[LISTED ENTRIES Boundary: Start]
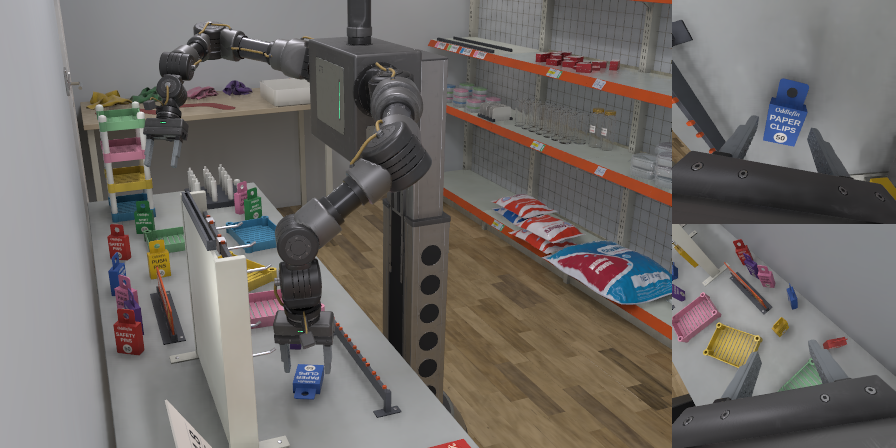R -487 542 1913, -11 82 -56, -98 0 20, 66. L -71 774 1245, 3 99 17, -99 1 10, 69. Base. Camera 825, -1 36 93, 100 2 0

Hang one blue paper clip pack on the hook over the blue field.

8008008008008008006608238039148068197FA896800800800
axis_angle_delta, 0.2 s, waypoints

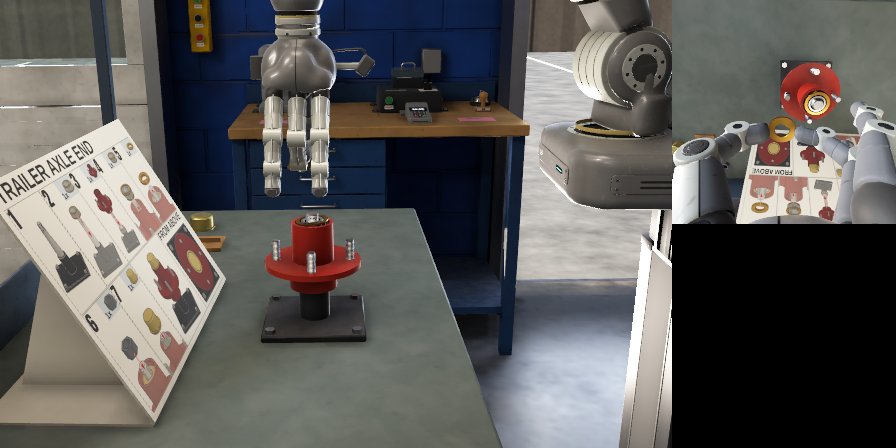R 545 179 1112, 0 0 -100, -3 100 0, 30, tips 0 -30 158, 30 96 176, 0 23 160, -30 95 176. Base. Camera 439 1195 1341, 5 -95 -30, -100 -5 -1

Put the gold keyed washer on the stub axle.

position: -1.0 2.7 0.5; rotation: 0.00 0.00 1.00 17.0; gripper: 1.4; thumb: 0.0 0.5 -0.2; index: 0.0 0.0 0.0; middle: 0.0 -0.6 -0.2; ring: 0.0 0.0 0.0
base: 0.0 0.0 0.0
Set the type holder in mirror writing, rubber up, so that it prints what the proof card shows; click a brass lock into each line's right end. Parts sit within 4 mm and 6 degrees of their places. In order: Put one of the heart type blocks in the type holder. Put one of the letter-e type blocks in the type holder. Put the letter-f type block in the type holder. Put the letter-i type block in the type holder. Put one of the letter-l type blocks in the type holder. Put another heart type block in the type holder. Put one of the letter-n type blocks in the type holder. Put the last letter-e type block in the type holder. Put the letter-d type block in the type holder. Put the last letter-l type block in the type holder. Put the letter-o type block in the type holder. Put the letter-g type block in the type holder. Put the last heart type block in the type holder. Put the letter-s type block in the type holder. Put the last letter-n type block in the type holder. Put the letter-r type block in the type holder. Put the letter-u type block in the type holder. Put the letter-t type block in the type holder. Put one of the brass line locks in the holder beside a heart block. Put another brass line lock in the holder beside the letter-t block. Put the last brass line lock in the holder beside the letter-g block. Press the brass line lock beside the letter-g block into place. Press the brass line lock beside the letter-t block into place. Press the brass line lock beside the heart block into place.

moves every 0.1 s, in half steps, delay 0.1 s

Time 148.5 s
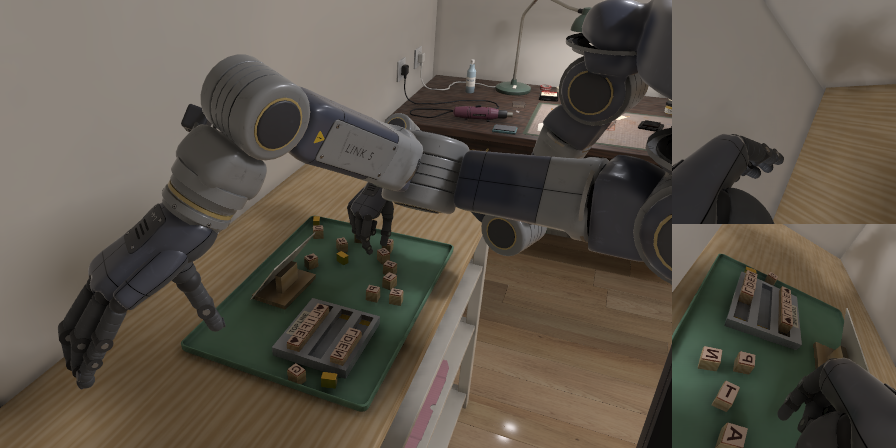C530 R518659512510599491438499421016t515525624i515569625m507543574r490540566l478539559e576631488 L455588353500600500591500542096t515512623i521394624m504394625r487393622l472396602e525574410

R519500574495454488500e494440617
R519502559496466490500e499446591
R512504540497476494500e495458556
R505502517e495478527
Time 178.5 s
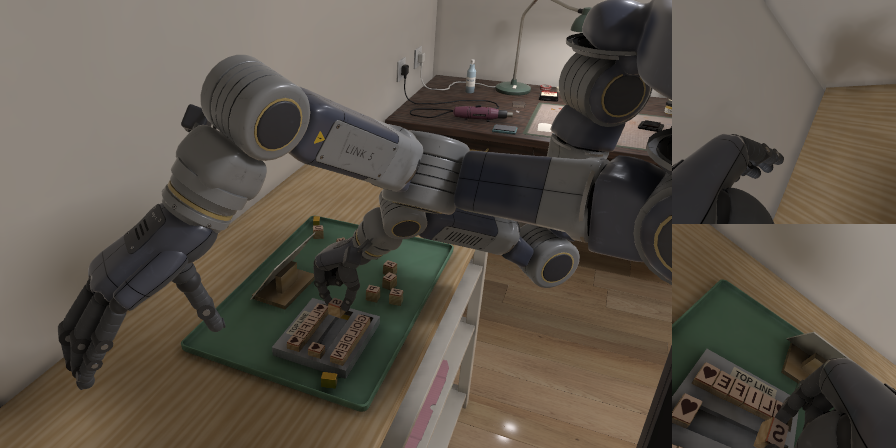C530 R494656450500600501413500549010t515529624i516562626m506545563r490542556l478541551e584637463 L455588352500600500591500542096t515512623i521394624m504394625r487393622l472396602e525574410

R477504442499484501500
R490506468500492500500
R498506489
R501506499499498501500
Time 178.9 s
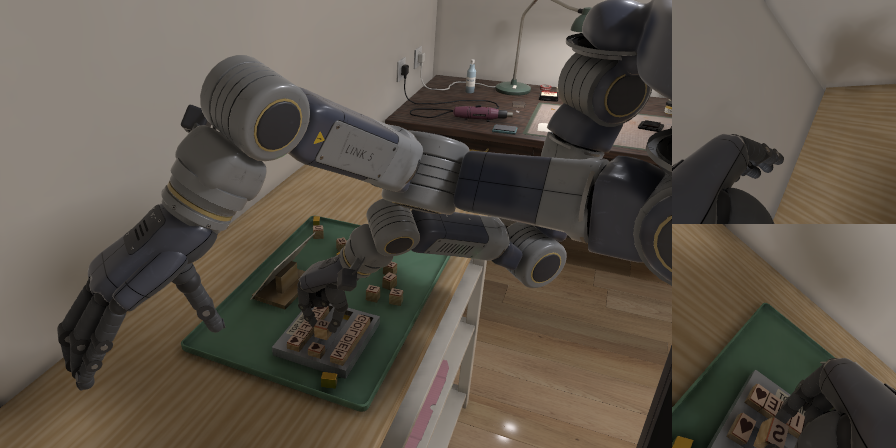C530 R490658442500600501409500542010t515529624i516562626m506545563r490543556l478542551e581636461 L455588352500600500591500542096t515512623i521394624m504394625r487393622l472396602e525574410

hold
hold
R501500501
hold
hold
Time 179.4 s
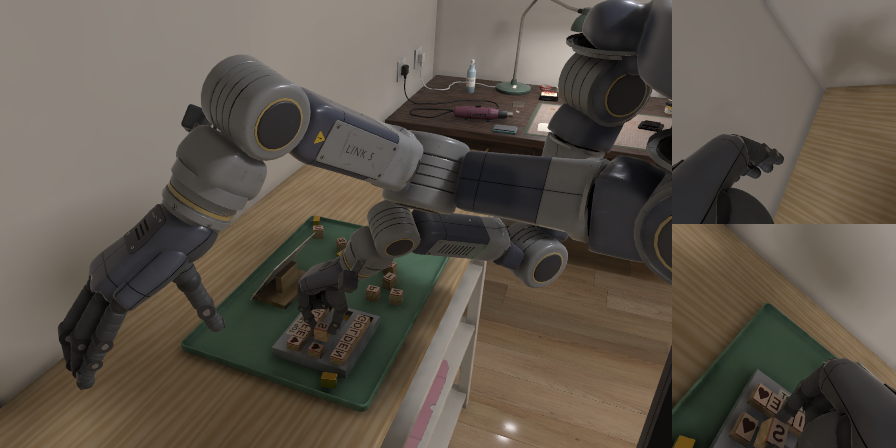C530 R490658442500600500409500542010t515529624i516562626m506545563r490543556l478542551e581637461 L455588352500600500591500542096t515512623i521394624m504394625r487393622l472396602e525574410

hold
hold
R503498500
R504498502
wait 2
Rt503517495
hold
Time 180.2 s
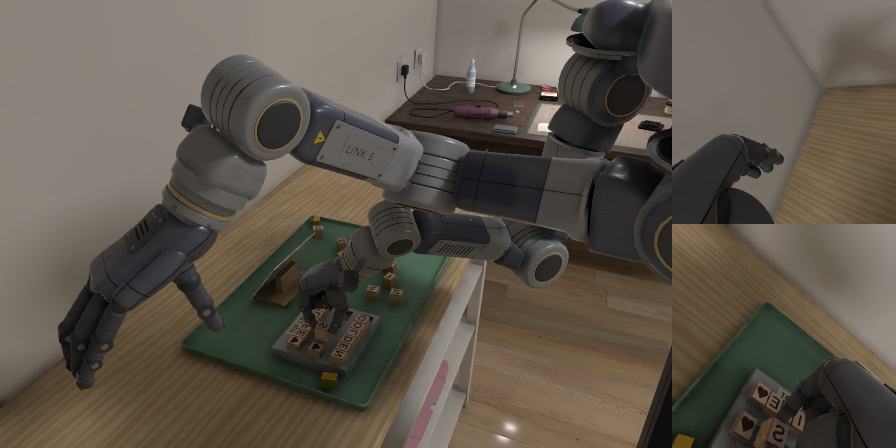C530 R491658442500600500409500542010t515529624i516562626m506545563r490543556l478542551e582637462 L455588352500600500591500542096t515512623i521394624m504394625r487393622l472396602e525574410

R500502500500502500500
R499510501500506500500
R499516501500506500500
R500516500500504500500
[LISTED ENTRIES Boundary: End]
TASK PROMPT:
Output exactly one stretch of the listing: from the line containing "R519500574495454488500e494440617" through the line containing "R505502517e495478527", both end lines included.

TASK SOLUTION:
R519500574495454488500e494440617
R519502559496466490500e499446591
R512504540497476494500e495458556
R505502517e495478527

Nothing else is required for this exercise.